Sicily | July 10th | 1943
Garret shot first, hitting the man in the upper right shoulder. Bellowing in pain, the mystery man swung his rifle around as his knees buckled beneath him, and fired wildly towards Garret’s position.
Ducking and rolling hard to his left, Garret somehow managed to dodge the barrage of bullets. During his final tumble towards a wide tree trunk, which took the brunt of the attack, he heard Private Hale fire his M1 two times.
“He’s down, Mickey!”
Garret broke his head from cover and saw the limp, bloody body of the man who shot at him laying in a patch of brown grass. He sprung to his feet, and postured himself into an attack position.
“Shit. The pig pen guy’s running,” Hale said, breaking from his cover.
“Stay where you are goddamn it.

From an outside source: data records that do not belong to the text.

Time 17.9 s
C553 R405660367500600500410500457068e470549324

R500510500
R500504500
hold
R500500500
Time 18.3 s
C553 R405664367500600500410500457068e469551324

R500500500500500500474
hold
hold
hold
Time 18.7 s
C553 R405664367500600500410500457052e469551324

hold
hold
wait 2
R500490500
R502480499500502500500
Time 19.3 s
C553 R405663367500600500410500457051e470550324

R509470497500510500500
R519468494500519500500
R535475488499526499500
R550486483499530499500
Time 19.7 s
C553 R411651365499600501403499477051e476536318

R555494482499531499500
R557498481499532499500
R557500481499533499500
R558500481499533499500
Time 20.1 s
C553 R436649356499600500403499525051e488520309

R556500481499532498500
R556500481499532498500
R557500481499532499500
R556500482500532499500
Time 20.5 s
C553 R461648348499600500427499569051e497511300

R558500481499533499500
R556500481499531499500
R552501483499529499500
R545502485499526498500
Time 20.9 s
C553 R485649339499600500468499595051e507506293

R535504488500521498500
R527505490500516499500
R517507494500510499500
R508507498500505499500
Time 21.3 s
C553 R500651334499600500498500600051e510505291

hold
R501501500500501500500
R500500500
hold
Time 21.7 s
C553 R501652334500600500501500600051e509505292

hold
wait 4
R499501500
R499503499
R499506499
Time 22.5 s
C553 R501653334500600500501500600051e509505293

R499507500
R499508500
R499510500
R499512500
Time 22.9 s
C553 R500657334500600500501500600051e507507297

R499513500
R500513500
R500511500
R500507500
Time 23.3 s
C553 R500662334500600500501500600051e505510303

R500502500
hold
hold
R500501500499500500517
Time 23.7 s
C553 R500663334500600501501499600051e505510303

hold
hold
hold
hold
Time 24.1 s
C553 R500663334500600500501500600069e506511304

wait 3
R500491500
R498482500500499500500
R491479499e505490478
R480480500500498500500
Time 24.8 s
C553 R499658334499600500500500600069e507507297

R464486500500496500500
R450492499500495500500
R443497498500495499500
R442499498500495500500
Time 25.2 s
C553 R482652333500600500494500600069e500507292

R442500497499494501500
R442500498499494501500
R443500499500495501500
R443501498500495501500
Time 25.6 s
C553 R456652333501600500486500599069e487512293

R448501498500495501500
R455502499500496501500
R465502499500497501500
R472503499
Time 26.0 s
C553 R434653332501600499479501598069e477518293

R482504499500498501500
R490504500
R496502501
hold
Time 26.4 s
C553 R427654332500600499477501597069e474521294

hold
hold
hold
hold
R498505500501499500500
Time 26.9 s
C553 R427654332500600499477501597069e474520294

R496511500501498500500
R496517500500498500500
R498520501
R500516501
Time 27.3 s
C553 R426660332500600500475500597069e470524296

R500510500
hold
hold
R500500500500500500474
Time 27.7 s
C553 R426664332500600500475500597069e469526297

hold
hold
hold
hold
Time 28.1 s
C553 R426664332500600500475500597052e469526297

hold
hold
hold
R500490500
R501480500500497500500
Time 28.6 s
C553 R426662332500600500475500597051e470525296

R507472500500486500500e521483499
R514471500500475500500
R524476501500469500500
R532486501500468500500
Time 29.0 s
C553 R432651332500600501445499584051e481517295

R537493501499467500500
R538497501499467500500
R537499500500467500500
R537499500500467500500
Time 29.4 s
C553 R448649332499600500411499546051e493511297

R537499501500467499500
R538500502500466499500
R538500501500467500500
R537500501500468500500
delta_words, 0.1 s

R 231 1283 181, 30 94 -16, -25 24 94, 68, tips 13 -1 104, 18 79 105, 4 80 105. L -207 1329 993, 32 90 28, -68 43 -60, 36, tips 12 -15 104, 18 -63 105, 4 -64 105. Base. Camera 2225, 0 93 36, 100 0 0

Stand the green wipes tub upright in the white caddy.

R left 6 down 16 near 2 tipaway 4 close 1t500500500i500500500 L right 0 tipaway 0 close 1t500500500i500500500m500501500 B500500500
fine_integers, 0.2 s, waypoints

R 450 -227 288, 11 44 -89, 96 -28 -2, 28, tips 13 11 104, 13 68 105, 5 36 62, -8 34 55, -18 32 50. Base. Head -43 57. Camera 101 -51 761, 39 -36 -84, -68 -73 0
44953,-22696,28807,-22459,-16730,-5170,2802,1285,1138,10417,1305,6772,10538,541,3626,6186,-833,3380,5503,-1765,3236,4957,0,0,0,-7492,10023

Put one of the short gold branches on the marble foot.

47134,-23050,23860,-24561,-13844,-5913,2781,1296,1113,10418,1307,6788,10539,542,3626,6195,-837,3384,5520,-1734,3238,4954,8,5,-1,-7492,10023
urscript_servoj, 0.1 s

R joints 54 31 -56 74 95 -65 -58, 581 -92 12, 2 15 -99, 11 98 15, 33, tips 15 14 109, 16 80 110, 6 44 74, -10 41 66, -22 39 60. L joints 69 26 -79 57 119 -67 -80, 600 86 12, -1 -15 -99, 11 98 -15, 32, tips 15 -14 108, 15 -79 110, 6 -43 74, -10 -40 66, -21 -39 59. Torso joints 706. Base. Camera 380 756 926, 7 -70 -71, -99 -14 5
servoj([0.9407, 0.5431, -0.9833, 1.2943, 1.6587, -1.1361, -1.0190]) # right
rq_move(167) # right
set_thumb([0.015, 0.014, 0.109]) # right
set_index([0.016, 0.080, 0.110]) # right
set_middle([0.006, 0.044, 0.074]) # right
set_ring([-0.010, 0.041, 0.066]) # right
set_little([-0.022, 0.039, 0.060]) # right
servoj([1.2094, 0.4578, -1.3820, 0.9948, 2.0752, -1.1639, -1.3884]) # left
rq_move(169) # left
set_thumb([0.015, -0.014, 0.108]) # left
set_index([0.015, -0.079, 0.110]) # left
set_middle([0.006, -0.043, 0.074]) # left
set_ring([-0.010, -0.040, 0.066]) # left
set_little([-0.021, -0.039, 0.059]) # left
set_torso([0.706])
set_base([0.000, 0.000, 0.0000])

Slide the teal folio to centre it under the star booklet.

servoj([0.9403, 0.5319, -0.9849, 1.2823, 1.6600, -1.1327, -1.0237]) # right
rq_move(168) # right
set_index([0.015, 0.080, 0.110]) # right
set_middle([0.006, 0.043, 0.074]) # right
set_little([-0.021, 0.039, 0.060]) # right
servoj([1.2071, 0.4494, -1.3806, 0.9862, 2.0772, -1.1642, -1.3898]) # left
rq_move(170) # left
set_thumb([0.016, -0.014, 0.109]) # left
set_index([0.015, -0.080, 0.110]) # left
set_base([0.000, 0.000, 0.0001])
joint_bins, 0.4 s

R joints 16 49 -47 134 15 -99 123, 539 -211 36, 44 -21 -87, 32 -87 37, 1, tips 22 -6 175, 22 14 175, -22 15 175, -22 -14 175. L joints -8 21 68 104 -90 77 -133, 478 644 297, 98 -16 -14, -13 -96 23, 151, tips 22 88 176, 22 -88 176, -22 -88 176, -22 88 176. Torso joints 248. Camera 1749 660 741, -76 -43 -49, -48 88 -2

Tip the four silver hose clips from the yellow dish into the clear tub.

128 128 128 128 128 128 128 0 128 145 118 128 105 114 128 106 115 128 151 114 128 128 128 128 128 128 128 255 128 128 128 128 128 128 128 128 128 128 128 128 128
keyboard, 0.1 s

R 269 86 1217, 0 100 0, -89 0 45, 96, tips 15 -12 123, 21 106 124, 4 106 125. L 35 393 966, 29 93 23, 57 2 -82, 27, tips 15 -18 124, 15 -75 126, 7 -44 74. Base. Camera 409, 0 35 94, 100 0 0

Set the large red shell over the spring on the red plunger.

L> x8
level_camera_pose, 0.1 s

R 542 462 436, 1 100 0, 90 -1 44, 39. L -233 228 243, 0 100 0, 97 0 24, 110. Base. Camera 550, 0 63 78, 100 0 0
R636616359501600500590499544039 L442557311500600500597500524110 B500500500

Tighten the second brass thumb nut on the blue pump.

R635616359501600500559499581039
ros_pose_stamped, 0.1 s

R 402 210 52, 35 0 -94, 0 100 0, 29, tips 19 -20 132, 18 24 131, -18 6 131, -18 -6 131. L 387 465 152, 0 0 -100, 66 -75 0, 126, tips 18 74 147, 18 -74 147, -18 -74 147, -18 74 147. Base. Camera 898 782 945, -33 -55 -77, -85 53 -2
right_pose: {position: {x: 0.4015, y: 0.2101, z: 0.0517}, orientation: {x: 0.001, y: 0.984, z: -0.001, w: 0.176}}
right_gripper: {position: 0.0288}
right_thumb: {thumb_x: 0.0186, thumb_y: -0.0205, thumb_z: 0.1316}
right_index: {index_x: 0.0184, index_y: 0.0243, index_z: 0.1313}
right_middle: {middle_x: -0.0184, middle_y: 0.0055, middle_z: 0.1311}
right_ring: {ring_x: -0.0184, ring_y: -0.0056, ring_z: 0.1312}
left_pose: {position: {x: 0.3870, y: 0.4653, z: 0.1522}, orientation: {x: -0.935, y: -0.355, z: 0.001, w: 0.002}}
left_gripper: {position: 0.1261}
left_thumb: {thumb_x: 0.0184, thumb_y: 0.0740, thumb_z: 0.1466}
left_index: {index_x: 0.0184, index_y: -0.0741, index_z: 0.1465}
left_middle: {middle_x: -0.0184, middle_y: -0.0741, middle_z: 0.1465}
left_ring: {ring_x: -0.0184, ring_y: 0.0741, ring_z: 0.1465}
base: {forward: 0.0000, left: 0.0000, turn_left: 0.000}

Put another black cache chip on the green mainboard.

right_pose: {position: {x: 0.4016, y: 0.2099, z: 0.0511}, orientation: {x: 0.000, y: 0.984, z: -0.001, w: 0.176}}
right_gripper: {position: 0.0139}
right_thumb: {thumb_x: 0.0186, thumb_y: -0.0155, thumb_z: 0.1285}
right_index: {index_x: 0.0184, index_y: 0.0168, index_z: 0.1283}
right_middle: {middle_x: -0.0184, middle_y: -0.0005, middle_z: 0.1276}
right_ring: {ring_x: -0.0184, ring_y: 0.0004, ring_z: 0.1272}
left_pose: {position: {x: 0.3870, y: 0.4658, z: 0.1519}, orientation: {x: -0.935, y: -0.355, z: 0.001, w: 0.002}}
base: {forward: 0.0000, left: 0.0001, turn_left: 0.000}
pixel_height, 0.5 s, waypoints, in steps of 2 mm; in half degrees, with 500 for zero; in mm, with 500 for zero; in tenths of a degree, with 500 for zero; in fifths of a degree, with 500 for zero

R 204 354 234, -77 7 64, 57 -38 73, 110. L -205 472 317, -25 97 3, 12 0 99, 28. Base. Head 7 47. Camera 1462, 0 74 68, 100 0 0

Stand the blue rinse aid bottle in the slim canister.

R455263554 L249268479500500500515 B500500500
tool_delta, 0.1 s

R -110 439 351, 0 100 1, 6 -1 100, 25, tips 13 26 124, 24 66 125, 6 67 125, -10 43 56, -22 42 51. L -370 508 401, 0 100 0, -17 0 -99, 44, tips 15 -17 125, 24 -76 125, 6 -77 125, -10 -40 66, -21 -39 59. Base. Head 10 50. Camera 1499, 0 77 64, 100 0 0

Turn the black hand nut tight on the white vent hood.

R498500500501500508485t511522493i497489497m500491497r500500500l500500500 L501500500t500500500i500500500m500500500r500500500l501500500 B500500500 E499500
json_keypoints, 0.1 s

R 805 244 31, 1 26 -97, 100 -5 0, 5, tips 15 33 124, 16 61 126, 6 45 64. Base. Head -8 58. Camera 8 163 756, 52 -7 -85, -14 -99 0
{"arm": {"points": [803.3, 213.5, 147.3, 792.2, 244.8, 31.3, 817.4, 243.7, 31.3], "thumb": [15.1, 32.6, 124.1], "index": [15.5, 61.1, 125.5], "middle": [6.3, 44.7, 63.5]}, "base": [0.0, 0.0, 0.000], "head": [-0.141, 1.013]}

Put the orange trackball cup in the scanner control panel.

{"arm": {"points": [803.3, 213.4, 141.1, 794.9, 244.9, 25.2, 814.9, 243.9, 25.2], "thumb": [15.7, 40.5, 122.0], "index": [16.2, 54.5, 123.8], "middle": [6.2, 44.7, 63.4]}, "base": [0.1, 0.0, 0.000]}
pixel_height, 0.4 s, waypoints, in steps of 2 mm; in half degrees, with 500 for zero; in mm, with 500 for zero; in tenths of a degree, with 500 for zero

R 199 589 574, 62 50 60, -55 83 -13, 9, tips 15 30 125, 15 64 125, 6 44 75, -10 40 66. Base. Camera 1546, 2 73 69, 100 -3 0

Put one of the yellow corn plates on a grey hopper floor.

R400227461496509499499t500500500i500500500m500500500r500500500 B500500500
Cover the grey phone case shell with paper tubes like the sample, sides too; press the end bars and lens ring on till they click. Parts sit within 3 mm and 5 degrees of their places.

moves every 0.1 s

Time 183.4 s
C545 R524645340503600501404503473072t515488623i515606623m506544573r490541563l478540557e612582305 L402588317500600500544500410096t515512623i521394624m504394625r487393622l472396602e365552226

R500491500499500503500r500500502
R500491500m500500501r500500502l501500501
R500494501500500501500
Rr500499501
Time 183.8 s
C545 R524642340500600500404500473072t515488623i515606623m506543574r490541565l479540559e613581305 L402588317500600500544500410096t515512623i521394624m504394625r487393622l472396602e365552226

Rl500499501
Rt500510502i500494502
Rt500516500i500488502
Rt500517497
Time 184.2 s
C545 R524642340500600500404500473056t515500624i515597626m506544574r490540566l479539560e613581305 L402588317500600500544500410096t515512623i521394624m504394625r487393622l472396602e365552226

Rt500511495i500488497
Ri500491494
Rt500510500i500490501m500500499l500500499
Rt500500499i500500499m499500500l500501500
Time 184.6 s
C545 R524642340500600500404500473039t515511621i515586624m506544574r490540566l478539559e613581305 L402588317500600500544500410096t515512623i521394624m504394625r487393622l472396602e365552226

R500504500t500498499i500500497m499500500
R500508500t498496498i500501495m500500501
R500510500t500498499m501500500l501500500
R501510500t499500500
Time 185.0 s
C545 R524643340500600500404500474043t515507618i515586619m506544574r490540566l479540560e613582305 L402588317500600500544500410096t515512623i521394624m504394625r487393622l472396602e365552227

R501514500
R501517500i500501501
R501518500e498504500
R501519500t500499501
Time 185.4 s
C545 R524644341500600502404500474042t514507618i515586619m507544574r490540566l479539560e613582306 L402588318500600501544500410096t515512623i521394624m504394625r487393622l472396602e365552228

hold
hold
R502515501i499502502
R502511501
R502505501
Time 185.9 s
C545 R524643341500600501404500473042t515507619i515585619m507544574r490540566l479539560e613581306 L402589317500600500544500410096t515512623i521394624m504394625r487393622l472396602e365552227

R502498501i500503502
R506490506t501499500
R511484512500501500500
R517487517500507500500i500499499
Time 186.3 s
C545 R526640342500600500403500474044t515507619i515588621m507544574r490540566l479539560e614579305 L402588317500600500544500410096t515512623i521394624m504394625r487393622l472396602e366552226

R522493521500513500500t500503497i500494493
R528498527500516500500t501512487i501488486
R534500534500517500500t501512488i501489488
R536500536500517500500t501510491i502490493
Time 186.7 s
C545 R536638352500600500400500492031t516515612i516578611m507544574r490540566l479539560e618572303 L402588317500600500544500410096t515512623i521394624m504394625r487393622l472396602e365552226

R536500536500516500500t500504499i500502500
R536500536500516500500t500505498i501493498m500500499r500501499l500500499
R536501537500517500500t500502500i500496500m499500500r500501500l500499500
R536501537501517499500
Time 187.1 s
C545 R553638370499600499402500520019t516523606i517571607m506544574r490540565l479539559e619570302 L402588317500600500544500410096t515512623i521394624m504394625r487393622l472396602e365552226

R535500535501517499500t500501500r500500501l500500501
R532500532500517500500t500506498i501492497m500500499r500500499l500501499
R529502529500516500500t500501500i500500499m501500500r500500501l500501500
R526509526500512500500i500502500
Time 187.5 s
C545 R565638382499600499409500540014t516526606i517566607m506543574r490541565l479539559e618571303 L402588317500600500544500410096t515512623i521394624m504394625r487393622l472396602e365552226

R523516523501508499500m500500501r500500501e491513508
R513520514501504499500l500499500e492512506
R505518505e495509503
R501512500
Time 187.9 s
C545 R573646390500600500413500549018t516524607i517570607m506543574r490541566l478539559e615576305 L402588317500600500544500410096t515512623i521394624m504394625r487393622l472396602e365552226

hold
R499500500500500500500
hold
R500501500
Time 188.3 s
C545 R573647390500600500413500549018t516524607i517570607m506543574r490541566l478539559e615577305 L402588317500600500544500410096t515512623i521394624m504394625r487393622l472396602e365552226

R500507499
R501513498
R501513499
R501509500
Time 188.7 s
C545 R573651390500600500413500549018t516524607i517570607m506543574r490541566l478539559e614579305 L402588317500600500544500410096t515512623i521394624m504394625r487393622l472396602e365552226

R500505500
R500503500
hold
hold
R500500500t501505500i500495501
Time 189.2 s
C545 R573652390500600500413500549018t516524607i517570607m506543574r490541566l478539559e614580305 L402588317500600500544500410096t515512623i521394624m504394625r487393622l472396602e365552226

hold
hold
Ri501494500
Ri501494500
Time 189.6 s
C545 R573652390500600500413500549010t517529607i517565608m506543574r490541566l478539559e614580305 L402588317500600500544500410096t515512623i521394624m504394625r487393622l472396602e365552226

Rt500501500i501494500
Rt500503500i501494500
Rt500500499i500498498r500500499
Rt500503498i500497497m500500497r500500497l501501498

There could be more out there.”
Hale struggled to accept the order, but this was real-life combat, and he was a well trained, damn good paratrooper who respected the chain of command. He stepped back behind the flat nose of the Fiat truck, then dropped to his belly. He crawled himself into the perfect position beneath the bed of the truck, and began shooting at the running man. Hale cursed as he watched the man’s black silhouette disappear into the trees.
“We need to clear this area, Private. Get on your feet.”
Timothy Hale wiggled his body in reverse, then jumped to his feet, raised his rifle, and began clearing the east side of the grounds, starting with the goddamn supply truck. Garret cleared the west side grounds, and quickly came to the satisfying conclusion that there were no more hidden soldiers.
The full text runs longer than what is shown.